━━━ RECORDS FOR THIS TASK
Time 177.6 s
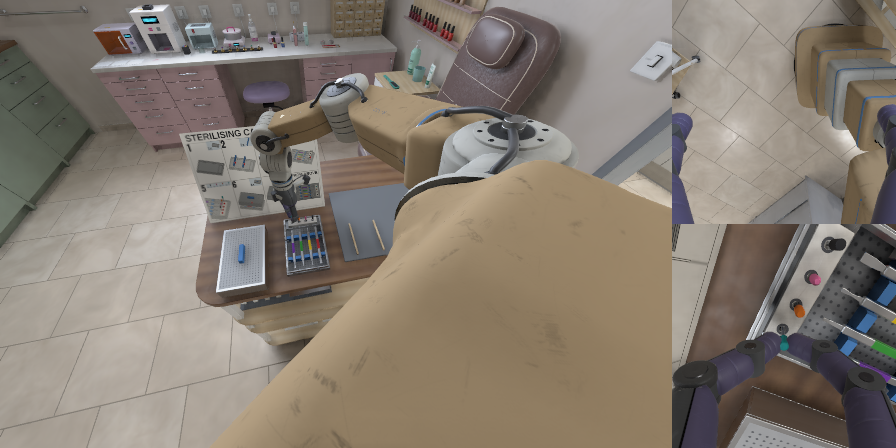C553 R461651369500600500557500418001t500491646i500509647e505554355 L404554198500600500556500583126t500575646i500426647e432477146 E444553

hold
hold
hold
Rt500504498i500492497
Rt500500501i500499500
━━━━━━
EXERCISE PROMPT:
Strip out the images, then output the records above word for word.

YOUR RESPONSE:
Time 177.6 s
C553 R461651369500600500557500418001t500491646i500509647e505554355 L404554198500600500556500583126t500575646i500426647e432477146 E444553

hold
hold
hold
Rt500504498i500492497
Rt500500501i500499500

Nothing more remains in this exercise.